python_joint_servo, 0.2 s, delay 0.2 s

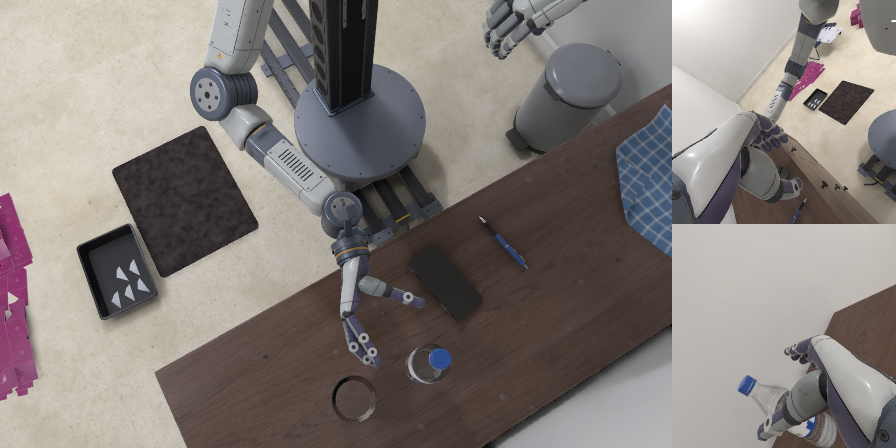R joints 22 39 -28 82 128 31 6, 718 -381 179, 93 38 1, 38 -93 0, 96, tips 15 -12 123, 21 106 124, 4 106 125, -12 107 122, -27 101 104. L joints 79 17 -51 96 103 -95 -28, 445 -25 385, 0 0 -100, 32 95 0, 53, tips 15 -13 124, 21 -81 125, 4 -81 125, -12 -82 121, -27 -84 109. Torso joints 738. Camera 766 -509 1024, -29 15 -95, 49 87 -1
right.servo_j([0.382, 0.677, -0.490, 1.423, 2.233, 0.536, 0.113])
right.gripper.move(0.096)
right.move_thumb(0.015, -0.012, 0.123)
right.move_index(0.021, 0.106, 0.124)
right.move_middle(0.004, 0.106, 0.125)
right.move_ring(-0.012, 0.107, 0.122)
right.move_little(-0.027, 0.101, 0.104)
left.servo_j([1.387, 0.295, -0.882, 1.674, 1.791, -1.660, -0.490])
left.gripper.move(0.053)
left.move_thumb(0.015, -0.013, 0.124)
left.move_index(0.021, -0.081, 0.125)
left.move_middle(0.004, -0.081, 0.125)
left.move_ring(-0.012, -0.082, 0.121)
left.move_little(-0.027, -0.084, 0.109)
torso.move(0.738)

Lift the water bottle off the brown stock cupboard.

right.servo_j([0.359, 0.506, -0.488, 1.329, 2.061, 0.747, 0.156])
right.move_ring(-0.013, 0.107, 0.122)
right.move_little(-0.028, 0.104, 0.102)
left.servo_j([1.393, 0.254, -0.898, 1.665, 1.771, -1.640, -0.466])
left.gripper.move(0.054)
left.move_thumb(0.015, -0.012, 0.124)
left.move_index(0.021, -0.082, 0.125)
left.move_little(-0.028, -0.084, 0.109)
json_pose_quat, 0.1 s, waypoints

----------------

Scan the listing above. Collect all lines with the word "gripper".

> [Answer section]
right.gripper.move(0.096)
left.gripper.move(0.053)
left.gripper.move(0.054)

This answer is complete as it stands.